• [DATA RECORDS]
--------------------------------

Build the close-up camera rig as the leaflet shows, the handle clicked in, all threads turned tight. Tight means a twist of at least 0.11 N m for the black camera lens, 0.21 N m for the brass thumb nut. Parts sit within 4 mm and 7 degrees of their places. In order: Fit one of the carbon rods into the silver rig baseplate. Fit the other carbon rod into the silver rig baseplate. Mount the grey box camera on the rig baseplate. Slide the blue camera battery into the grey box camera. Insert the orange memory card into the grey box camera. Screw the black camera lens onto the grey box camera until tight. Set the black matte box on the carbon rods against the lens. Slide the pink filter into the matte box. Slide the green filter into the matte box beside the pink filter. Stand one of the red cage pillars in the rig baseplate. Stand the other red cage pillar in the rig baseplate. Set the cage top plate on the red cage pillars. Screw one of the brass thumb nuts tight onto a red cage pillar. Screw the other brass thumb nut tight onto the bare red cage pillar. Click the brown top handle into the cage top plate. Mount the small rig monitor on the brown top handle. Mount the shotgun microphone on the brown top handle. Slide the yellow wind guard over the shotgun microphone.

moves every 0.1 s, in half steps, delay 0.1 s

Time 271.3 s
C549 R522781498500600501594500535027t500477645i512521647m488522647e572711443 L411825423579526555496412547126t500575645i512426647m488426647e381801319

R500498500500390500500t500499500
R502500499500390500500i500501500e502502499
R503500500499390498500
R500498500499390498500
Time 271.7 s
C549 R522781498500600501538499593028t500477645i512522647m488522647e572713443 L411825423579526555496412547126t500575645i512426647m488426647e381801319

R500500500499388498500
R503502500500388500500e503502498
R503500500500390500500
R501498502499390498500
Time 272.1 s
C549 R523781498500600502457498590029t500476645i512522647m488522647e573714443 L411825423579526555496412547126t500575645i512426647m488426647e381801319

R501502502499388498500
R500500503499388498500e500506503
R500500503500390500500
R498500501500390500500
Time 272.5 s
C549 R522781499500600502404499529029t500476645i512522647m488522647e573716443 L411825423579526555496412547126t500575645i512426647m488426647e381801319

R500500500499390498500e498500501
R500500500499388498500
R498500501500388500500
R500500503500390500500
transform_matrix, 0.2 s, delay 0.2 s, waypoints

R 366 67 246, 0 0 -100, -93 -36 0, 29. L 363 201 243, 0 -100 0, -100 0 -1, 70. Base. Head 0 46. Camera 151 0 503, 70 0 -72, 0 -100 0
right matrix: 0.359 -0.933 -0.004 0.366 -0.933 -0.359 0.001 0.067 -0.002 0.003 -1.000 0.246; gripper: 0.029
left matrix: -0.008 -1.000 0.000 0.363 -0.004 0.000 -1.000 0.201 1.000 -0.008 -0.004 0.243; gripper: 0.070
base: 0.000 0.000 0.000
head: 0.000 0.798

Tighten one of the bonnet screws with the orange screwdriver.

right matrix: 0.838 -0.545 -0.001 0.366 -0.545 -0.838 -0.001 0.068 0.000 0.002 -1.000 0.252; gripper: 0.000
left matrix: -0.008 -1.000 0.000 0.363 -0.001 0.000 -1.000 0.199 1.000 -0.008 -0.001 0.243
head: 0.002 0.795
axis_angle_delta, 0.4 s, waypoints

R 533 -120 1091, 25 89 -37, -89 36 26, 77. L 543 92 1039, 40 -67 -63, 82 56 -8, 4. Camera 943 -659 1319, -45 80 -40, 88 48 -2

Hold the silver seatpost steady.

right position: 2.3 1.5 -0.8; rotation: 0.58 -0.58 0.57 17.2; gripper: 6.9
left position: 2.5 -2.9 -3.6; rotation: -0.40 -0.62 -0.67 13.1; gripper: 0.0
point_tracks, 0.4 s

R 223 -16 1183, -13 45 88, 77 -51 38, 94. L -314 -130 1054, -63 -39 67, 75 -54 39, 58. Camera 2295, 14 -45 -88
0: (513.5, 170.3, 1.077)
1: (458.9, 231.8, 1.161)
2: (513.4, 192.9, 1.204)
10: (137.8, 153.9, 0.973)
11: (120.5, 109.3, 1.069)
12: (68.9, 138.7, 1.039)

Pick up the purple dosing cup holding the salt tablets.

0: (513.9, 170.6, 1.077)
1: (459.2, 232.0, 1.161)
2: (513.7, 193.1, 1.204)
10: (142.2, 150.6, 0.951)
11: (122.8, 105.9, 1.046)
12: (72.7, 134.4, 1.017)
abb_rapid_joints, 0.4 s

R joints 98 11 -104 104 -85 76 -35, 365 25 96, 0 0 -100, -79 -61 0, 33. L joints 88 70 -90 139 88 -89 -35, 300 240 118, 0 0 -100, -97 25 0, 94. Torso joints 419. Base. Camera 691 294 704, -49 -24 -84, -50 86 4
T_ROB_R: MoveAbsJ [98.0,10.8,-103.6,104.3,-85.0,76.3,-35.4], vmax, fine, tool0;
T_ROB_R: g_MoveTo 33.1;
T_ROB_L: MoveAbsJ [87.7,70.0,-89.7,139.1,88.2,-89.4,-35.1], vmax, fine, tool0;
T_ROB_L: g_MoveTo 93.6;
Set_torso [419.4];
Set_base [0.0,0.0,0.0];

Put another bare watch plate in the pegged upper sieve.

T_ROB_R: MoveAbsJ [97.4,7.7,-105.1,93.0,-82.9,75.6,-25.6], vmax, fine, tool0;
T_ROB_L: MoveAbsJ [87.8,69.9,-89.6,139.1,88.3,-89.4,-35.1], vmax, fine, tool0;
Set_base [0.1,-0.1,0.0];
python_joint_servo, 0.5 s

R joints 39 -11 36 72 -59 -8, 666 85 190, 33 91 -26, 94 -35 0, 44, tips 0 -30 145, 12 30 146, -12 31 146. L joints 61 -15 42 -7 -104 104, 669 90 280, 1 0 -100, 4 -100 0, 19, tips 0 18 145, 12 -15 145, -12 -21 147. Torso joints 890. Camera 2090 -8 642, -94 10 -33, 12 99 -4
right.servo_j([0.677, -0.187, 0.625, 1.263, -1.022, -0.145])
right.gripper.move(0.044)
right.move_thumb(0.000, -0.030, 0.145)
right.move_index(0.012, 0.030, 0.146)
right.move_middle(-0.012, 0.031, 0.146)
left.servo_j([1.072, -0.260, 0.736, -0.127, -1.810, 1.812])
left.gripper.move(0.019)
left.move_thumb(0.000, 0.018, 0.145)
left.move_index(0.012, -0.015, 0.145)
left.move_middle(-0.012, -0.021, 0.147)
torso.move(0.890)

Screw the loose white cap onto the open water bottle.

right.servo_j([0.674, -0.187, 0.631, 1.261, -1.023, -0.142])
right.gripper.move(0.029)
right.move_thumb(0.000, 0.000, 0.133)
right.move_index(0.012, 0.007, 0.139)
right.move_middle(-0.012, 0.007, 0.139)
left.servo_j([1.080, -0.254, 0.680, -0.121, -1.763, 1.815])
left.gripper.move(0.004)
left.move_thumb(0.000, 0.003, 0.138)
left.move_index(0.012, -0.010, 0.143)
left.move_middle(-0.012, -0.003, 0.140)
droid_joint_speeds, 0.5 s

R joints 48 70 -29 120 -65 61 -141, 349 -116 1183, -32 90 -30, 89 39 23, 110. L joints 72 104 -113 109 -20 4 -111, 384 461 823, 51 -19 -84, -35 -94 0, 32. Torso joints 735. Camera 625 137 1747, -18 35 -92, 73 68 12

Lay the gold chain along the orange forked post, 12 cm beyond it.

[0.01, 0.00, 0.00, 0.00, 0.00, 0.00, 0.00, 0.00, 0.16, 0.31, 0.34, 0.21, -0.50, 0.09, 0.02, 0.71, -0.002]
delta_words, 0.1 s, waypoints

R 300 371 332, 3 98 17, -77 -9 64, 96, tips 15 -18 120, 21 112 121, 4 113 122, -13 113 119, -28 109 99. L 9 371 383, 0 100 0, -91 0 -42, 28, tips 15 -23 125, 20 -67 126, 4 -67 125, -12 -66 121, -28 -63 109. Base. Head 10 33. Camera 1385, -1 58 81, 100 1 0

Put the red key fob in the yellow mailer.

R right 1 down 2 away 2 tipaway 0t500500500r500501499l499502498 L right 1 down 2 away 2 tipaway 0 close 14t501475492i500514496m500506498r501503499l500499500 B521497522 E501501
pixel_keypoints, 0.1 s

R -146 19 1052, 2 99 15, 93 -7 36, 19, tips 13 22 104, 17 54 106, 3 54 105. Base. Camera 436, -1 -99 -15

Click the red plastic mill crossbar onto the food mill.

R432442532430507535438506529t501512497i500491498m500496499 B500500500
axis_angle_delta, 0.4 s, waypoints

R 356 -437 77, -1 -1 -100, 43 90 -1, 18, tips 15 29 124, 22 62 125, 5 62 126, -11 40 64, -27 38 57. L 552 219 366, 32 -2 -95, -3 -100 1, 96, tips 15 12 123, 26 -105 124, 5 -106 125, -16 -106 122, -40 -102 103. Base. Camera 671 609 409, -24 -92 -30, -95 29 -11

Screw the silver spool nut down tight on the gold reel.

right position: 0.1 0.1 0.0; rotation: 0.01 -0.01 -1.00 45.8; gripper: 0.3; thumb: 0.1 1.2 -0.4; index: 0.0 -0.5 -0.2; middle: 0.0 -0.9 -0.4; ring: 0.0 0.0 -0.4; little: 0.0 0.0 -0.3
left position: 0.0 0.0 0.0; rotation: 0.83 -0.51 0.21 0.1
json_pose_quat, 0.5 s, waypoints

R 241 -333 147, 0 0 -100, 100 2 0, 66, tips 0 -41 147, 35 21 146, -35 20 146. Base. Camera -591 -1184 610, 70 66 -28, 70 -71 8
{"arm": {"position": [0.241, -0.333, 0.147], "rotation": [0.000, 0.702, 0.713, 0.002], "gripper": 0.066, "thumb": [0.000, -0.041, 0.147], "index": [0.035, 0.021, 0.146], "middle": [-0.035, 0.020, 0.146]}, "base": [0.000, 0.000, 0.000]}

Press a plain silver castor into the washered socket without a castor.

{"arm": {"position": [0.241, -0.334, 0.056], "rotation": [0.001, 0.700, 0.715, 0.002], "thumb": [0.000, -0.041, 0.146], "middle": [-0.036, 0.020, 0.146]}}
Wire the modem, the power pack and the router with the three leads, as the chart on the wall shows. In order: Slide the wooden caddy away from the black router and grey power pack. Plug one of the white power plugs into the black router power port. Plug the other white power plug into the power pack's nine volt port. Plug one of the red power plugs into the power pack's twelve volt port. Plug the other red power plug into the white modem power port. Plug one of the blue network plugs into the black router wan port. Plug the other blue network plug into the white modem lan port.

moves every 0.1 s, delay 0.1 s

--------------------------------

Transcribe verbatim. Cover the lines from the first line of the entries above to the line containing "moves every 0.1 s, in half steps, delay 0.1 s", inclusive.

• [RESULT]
Build the close-up camera rig as the leaflet shows, the handle clicked in, all threads turned tight. Tight means a twist of at least 0.11 N m for the black camera lens, 0.21 N m for the brass thumb nut. Parts sit within 4 mm and 7 degrees of their places. In order: Fit one of the carbon rods into the silver rig baseplate. Fit the other carbon rod into the silver rig baseplate. Mount the grey box camera on the rig baseplate. Slide the blue camera battery into the grey box camera. Insert the orange memory card into the grey box camera. Screw the black camera lens onto the grey box camera until tight. Set the black matte box on the carbon rods against the lens. Slide the pink filter into the matte box. Slide the green filter into the matte box beside the pink filter. Stand one of the red cage pillars in the rig baseplate. Stand the other red cage pillar in the rig baseplate. Set the cage top plate on the red cage pillars. Screw one of the brass thumb nuts tight onto a red cage pillar. Screw the other brass thumb nut tight onto the bare red cage pillar. Click the brown top handle into the cage top plate. Mount the small rig monitor on the brown top handle. Mount the shotgun microphone on the brown top handle. Slide the yellow wind guard over the shotgun microphone.

moves every 0.1 s, in half steps, delay 0.1 s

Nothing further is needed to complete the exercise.